Will deploy month's second filter to keep some PCs from receiving XP SP3

Microsoft Corp. said last Thursday that it will put filters in place to make sure AMD-powered PCs susceptible to an "endless reboot" problem can't receive Windows XP Service Pack 3 (SP3) from the Windows Update service.

It marked the second time this month that Microsoft has had to bar some systems from obtaining the long-awaited service pack.

The move was in reaction to a weeklong debacle during which some PCs equipped with processors from Advanced Micro Devices Inc. rebooted repeatedly after being upgraded to Windows XP SP3.

According to users who diagnosed the endless reboots -- and Microsoft when it first weighed in last week -- some computer makers made the mistake of using a disk image created on an Intel-based machine to factory-install Windows XP on hardware running AMD chips. Microsoft had advised computer makers against doing that as long ago as 2004.

Users afflicted with endless reboots had fingered Hewlett-Packard Co. as responsible, saying that their affected PCs were HP-branded desktops. Last week, HP confirmed the snafu and said it would issue a patch.

Microsoft echoed HP in a message of its own on Thursday, but did not call out its reseller partner by name.

"We've determined this problem occurs on AMD-based machines with Windows XP images that were originally captured by [a manufacturer] on an Intel-based machine," said Microsoft in an anonymous post to its Micrososft Update team's blog. "The problem is a registry value, present on images created with Intel processors, that causes a driver (intelppm.sys) to load at boot. When intelppm.sys attempts to load on an AMD-based system upon the install of SP3, it causes a blue screen and the continuous reboot."

The same post acknowledged that engineers were working up a fix.

In the meantime, Microsoft will block AMD-based PCs which have the errant registry key from receiving XP SP3 through Windows Update (WU). "We're planning to add a filter to prevent Windows Update from offering SP3 to affected systems," the post continued.

It is not the first time this month that Microsoft has had to selectively ban some PCs from getting the service pack.
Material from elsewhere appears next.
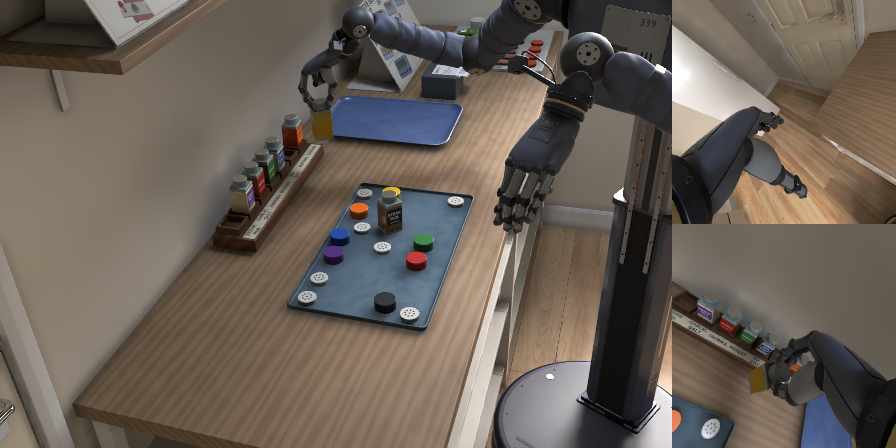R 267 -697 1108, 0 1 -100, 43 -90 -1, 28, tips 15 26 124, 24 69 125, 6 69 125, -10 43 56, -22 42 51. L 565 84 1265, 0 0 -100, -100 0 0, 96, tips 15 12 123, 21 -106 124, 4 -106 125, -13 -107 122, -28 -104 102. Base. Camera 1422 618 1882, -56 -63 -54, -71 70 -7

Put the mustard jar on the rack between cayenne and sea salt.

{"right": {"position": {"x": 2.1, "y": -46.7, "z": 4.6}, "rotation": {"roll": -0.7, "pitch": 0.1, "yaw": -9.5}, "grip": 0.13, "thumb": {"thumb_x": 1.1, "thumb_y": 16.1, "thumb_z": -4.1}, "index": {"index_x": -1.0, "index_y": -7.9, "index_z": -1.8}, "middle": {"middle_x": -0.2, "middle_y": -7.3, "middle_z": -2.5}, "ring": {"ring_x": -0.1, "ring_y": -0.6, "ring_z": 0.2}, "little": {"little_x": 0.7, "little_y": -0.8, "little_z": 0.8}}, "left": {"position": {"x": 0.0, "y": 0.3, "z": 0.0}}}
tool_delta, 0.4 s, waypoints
In early May, the company added filters to stop machines running its retail point-of-sale software, Microsoft Dynamics Retail Management System (RMS), from downloading XP S3 after it confirmed that the upgrade could corrupt and destroy RMS data.

Microsoft had postponed the availability of XP SP3 for a week while it investigated the RMS bug and crafted a WU filter. Ironically, the new endless-reboot problem cropped up almost as soon as Microsoft deployed the RMS filter and released XP SP3 to general distribution through Windows Update.

Users impatient with HP's patch plans or Microsoft's filtering scheme can instead download a free tool crafted by Jesper Johansson, a former Microsoft program manager, that detects and fixes PCs susceptible to the endless reboot.